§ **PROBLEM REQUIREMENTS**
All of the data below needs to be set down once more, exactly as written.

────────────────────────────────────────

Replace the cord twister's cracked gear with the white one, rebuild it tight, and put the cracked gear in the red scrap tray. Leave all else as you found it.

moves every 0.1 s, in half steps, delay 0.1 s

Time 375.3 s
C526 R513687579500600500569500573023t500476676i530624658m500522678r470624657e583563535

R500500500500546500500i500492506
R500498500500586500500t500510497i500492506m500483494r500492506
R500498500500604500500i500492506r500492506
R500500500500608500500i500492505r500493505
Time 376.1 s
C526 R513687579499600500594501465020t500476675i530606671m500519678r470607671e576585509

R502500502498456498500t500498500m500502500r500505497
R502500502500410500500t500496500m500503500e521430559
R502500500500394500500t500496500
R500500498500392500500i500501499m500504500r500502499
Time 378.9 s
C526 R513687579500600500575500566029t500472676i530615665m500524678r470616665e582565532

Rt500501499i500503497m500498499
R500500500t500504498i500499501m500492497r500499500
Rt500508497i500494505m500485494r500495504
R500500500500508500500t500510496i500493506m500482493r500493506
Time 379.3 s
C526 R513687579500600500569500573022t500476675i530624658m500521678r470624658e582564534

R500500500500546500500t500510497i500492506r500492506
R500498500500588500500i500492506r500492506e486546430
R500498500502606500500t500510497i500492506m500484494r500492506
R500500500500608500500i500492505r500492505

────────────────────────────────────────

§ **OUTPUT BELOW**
Replace the cord twister's cracked gear with the white one, rebuild it tight, and put the cracked gear in the red scrap tray. Leave all else as you found it.

moves every 0.1 s, in half steps, delay 0.1 s

Time 375.3 s
C526 R513687579500600500569500573023t500476676i530624658m500522678r470624657e583563535

R500500500500546500500i500492506
R500498500500586500500t500510497i500492506m500483494r500492506
R500498500500604500500i500492506r500492506
R500500500500608500500i500492505r500493505
Time 376.1 s
C526 R513687579499600500594501465020t500476675i530606671m500519678r470607671e576585509

R502500502498456498500t500498500m500502500r500505497
R502500502500410500500t500496500m500503500e521430559
R502500500500394500500t500496500
R500500498500392500500i500501499m500504500r500502499
Time 378.9 s
C526 R513687579500600500575500566029t500472676i530615665m500524678r470616665e582565532

Rt500501499i500503497m500498499
R500500500t500504498i500499501m500492497r500499500
Rt500508497i500494505m500485494r500495504
R500500500500508500500t500510496i500493506m500482493r500493506
Time 379.3 s
C526 R513687579500600500569500573022t500476675i530624658m500521678r470624658e582564534

R500500500500546500500t500510497i500492506r500492506
R500498500500588500500i500492506r500492506e486546430
R500498500502606500500t500510497i500492506m500484494r500492506
R500500500500608500500i500492505r500492505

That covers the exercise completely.